我正在尝试使用 EMR 作业从 S3 中包含稀疏字段的 JSON 文件导入数据,例如 ios_os 字段和 android_os 但只有一个包含数据。有时数据为空,有时为空字符串,当尝试插入 DynamoDB 时出现错误(尽管我能够插入一些稀疏填充的记录):
"AttributeValue 不能包含空字符串" {"created_at_timestamp":1358122714,...,"data":null,"type":"e","android_network_carrier":""}
我过滤掉了具有空字符串“”的列,但我仍然收到该错误。我假设它是“属性”:导致此(或两者)的空值。我假设为了让它正常工作,在去 DynamoDB 时这些值不应该存在吗?
有没有办法通过 JSONSerde 或 Hive 与 DynamoDB 表的交互告诉 Hive 忽略空字符串属性值。
这是 Hive SQL 模式和插入命令的示例:
CREATE EXTERNAL TABLE IF NOT EXISTS json_events (
-- Common
created_at BIGINT,
data STRING,
type STRING,
android_network_carrier STRING
)
PARTITIONED BY (created_at BIGINT, type STRING)

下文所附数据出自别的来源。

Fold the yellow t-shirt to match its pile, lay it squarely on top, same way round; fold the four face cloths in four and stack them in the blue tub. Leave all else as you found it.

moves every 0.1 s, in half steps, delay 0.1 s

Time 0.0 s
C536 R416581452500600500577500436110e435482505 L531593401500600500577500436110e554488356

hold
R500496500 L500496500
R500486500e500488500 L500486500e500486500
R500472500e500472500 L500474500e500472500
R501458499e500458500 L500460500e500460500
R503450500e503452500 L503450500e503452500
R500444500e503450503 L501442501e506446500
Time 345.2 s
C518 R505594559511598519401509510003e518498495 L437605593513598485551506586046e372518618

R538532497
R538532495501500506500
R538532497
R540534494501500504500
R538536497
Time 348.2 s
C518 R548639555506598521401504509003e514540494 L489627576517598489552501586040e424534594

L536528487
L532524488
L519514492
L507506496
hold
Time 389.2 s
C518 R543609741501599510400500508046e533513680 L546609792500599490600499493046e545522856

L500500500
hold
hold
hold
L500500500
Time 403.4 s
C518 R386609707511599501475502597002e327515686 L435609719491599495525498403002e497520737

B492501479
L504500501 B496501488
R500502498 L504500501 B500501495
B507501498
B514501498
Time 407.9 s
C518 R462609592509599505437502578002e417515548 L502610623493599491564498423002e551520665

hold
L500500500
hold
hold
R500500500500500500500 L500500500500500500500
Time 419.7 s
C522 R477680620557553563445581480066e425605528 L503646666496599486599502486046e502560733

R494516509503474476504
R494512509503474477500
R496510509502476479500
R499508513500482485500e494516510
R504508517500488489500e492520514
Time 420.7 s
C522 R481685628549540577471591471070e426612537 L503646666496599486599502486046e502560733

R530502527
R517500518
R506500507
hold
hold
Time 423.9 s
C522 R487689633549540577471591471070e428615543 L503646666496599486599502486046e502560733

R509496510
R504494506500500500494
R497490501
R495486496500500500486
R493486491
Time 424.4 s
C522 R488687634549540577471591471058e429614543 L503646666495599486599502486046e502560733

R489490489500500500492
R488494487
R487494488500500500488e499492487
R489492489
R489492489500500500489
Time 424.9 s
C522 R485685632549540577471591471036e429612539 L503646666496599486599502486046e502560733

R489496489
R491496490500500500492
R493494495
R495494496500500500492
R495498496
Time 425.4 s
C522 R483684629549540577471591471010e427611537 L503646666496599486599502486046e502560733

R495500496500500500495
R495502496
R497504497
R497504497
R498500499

ROW FORMAT SERDE "org.apache.hadoop.hive.contrib.serde2.JsonSerde"
WITH SERDEPROPERTIES (
-- Common
"created_at"="$.created_at",
"data"="$.data",
"android_network_carrier"="$.anw",
"type"="$.dt"
)
LOCATION s3://test.data/json_events;
CREATE EXTERNAL TABLE IF NOT EXISTS dynamo_events (
-- Common
created_at BIGINT,
data STRING,
type STRING,
android_network_carrier STRING
)
STORED BY 'org.apache.hadoop.hive.dynamodb.DynamoDBStorageHandler'
TBLPROPERTIES ("dynamodb.table.name" = "test-events",
"dynamodb.column.mapping" = "created_at:created_at,data:data,type:type,android_network_carrier:android_network_carrier");
ALTER TABLE json_events RECOVER PARTITIONS;
INSERT OVERWRITE TABLE dynamo_events
SELECT created_at,
data,
android_network_carrier,
type
FROM json_events
WHERE created_at = 20130114 AND type = 'e';